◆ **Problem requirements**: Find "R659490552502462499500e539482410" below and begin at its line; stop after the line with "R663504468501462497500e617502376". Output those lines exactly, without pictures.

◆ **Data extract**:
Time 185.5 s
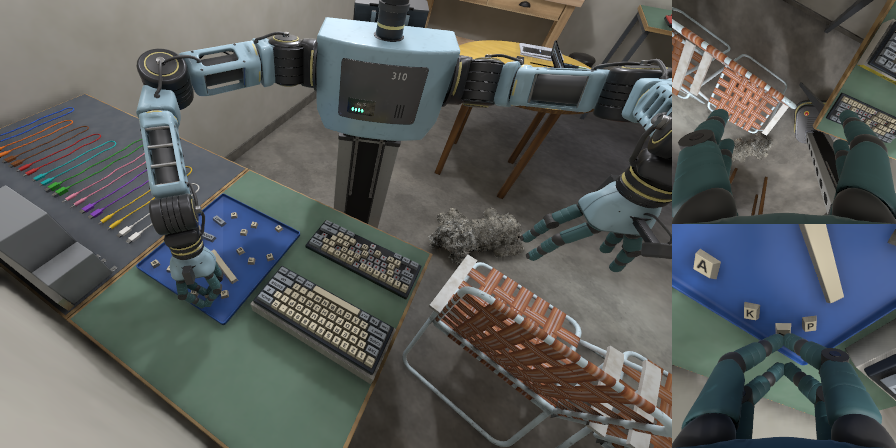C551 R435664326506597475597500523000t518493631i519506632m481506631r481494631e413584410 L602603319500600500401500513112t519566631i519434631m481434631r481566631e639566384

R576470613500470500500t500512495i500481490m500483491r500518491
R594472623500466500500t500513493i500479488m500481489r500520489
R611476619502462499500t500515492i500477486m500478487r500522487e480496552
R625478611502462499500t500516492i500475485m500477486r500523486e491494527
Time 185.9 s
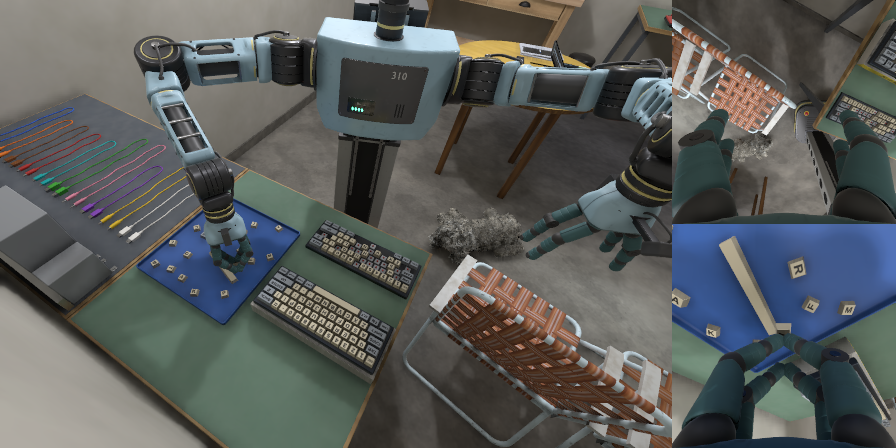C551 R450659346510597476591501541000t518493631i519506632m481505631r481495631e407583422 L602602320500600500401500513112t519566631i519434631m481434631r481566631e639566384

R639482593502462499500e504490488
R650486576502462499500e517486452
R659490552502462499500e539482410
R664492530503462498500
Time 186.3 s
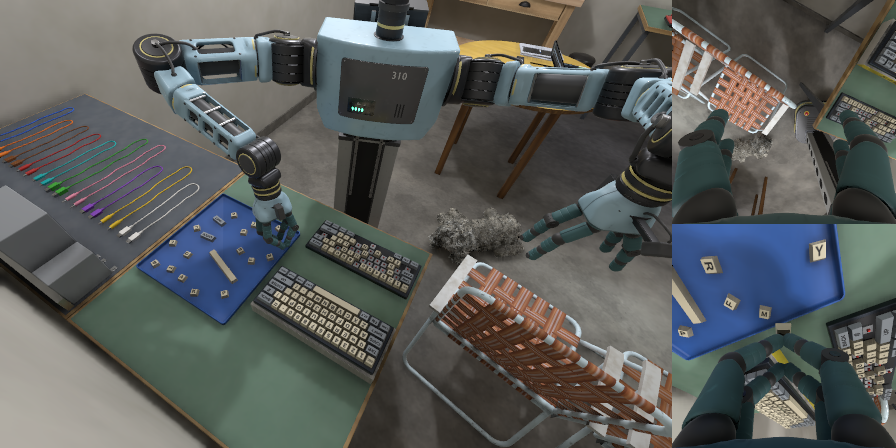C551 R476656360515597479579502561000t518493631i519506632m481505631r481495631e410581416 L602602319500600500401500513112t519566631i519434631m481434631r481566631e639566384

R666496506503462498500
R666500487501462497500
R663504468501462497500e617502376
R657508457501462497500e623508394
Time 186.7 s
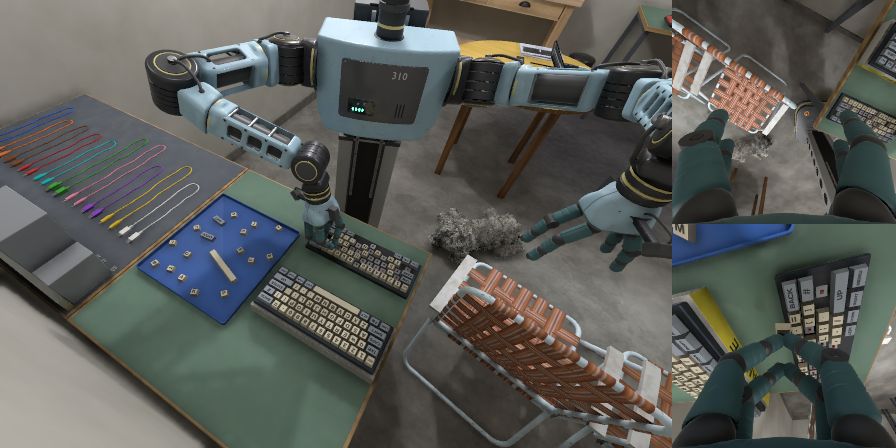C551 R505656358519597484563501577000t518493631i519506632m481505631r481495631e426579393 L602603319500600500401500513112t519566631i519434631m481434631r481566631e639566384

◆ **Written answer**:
R659490552502462499500e539482410
R664492530503462498500
Time 186.3 s
C551 R476656360515597479579502561000t518493631i519506632m481505631r481495631e410581416 L602602319500600500401500513112t519566631i519434631m481434631r481566631e639566384

R666496506503462498500
R666500487501462497500
R663504468501462497500e617502376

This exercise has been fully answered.